Coates, shirtless, has his hand resting against her neck.

Aaron Limbe carries the photo from the kitchen through a small foyer leading off to the front door and into the living room. He adds the photo to the others. Thumbtacked on its north wall in precise floor-to-ceiling rows are seventy-two black-and-white photographs of Coates and his sister-in-law.

He then walks down the hall toward his bedroom, his footsteps echoing in the narrow space, the light dim from the single ceiling fixture.

Limbe pulls a black footlocker from under his bed and, with effort, carries it back to the kitchen.

He works the combination and takes out a Marlin .45 semi-automatic rifle, a Sig Sauer P239, a Charter Arms revolver, and Taurus auto-pistol and places them on the kitchen table. He then sorts through the locker matching ammo to each. He dismantles the guns one at a time and starts cleaning them.

The phone rings. Limbe has disconnected his answering machine, and he lets the phone ring itself out.

Limbe swabs out the barrel of the rifle and then attaches a night scope. At his left elbow is a compact pyramid of stacked ammo boxes.

Aaron Limbe is coming to judgment.

The waiting’s over.

Limbe has waited, because that’s what he’s learned, the true weight of time when you placed it on the scales and waited for them to right themselves and balance.

He is approaching an absolute and true clarity, the same kind he found in the middle of the night in a small cement block room in a nondescript building on the far western outskirts of Managua. It was the kind of clarity only an interrogation room could produce.

Aaron Limbe knows this: Tie someone to a chair in a bare room, and with enough time and enough questions, you eventually come down to one essential truth—every heart is a crime scene.

Limbe finishes cleaning the Marlin semiautomatic and starts on the Sig Sauer and Charter Arms.

The phone again. Sixteen rings before it cuts off. Two more than last time.

Above the house is the low rumble of an F-15 making its approach to Luke Air Force Base.

If he closes his eyes, he can see the exact sequence of photos he’s thumbtacked to the north wall of the living room, eight rows down and nine shots per row, seventy-two black-and-whites of Coates and his sister-in-law doing what his master sergeant had called the Gland Dance.

Limbe massages the back of his neck. That’s where they always start, the headaches, just below the base of his skull.

Gathering the evidence had not been difficult. Coates and his sister-in-law were as predictable as lab rats. After some of the reconnaissance work he’d done in Nicaragua, tracking two amateur adulterers obsessed with each other’s orifices hadn’t been a stretch. They didn’t see Limbe, because they weren’t looking for him. He’s been following them for over a month and a half now.

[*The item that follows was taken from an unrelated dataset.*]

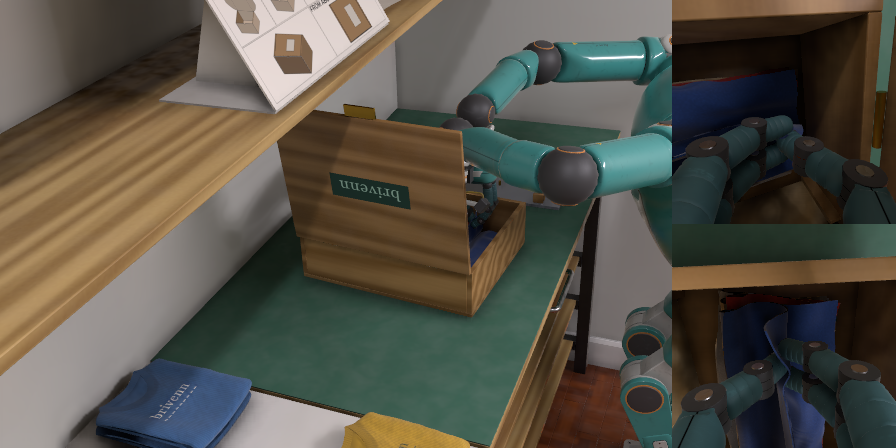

Limbe sets down the Charter Arms and picks up the Taurus. It’s one of two throw-down guns he’s kept from his time on the police force. The Taurus is light, just a little over twelve ounces with a nine-shot .22-long magazine, and easily concealed and therefore handy in tight or unexpected situations.

Within the next three days, he will kill Jimmy Coates.

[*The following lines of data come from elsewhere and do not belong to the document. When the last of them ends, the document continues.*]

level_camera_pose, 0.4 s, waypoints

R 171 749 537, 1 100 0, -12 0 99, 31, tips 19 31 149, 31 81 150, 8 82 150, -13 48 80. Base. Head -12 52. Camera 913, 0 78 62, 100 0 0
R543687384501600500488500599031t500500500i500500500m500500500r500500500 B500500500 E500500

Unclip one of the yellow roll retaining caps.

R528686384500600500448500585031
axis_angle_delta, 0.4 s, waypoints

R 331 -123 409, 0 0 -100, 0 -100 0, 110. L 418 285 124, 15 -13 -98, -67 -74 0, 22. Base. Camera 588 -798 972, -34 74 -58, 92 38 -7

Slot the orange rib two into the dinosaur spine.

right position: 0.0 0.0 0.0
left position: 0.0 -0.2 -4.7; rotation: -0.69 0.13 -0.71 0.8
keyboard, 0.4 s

He’s waited patiently, very patiently, for two conditions to manifest themselves. One is that Jimmy Coates must not see his death coming. It must be totally unexpected, something he cannot prepare for or prevent. The second condition was trickier. His death must rob Coates of something important. Coates had to die right at the point where he’d found something that mattered to him.

His death, in other words, had to duplicate what he’d done to Aaron Limbe when Coates had cut the deal with the police brass, claiming he could put Limbe and Ramon Delgado together the night of the safe-house fire, and Limbe had been forced to resign from the force.

With a loser like Coates, the first condition had been easy from the start. Coates had never been able to see anything coming. His whole life was a testament to faulty wiring. The second condition was another story. From what Aaron Limbe could see, Jimmy Coates had the complexity of an amoeba. Everything about his life was insignificant. Nothing had ever mattered to him.